Figure 1. A schematic illustration of LYTAC, AUTAC, ATTEC, AUTOTAC and LYECs. LYTACs mark the extracellular POI with mannose-6-phosphate (M6P)-conjugated antibodies for lysosomal degradation. AUTACs contain a degradation tag (guanine derivative), which triggers K63 polyubiquitination of the POI, and the POI is recognized by the selective macroautophagy/autophagy pathway for degradation. ATTECs tether the POI to the phagophore for autophagic degradation by direct binding to the POI and LC3. AUTOTACs bring the POI to the phagophore for autophagic degradation by binding to the POI and SQSTM1/p62. LYECs promote activation of TFEB and lysosome biogenesis, which enhances the degradation efficiency of autolysosomes (created with BioRender.Com).

However, lysosomes become dysfunctional and their degradative capacity declines during the pathogenesis of neurodegenerative diseases. These changes of lysosomes further aggravate the toxic protein-induced burden within neuronal cells. Therefore, strategies to promote lysosome function and its degradative capacity could act as potential therapeutic approaches for neurodegenerative diseases. By establishing the screening system on the basis of a TFEB-EGFP stable cell line and LysoTracker staining, we recently identified a group of LYECs that could significantly promote TFEB activation and lysosome biogenesis [1]. Further profiling indicated that LH2-051 exerts its biological roles by the inhibition against DAT and may act as a potential drug candidate for AD therapy.

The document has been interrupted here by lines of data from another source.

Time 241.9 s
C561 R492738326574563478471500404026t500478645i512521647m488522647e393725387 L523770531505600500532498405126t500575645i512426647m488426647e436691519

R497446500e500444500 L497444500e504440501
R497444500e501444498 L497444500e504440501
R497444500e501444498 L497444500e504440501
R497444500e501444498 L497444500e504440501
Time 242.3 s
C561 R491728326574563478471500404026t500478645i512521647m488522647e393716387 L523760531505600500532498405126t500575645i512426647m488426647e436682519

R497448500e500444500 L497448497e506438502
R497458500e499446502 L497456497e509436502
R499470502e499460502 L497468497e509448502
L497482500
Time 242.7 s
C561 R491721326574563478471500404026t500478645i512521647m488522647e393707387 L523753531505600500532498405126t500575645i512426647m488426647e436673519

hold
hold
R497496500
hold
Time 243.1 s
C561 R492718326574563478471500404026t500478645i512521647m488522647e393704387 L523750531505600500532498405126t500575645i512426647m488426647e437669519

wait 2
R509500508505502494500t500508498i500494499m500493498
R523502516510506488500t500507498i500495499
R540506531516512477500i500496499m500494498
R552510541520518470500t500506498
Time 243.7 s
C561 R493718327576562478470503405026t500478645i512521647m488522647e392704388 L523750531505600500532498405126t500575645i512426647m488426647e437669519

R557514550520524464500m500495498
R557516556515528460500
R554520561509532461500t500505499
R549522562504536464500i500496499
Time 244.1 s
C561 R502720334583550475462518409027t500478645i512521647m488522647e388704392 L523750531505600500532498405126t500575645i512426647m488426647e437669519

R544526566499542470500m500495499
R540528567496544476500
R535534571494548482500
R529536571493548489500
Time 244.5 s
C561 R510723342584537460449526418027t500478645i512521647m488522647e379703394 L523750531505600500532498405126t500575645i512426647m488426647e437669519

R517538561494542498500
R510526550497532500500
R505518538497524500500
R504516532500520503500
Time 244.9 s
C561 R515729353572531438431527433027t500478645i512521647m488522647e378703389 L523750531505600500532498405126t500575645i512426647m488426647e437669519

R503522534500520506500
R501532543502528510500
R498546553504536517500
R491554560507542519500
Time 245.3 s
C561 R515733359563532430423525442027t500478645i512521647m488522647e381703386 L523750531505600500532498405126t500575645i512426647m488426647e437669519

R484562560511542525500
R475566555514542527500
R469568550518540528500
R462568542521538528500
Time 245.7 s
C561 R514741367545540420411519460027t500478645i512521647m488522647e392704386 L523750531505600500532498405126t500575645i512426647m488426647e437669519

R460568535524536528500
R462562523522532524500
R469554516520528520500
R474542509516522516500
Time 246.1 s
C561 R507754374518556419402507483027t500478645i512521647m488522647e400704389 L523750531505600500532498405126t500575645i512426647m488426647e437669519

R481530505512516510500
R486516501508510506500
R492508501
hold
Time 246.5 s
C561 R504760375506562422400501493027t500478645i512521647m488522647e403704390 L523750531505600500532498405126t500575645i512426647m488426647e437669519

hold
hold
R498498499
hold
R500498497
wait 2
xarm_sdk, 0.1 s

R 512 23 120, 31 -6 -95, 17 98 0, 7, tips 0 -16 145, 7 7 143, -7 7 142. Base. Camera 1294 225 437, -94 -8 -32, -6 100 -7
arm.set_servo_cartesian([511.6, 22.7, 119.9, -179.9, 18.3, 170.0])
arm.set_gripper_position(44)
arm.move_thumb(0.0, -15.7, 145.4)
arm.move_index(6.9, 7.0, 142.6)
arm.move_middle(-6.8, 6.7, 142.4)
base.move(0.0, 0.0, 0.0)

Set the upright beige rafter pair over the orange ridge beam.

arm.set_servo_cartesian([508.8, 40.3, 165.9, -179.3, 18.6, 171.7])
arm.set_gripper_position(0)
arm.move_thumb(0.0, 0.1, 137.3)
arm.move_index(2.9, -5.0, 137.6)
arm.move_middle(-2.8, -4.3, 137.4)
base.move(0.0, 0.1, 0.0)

We here provide novel insights into DAT inhibition and dissect the DAT–CDK9–TFEB signaling axis, which is a novel regulatory mechanism of lysosome biogenesis (Figure 1). In this cellular process, lysosomes function as the hubs for this signal transduction. LH2-051 treatment induces translocation of DAT from plasma membranes onto lysosomal membranes, where DAT promotes CDK9 inactivation and release from lysosomes into the cytosol. Notably, the inhibition of DAT has beneficial effects on lysosome biogenesis and AD progression independently of intracellular dopamine concentration because neither administration of additional dopamine nor knockdown of intracellular SLC18A2/VMAT2 (solute carrier family 18 member A2) can mimic/reverse LH2-051-induced TFEB activation and lysosome biogenesis. Our results provide the first link between intracellular protein quality control and functions of neurotransmitter transporters and explain how DAT translocation from plasma membranes participates in signal transduction on lysosome membranes. This work helps us to understand new biological functions of neurotransporters.

Taking all the results together, our study offers a new perspective to help us understand protein quality control under pathophysiological conditions. We think that there are potential translational values of DAT inhibition for the treatment of neurodegenerative diseases. In the future, combining LYECs with AUTAC, ATTEC, LYTAC or AUTOTAC maybe have synergetic effects and further enhance the degradation efficiency of autolysosomes (Figure 1).

Disclosure statement

No potential conflict of interest was reported by the authors.

Additional information

Funding

This work was supported by the Ministry of Science and Technology of the People’s Republic of China [2022ZD0213000]; the National Natural Science Foundation of China [92057103, 31872820, 91953108, 82130105, 82121005, 82173656]; Shanghai Basic Research Program [18ZR1404000]; State Key Laboratory of Drug Research [SIMM2004KF-09].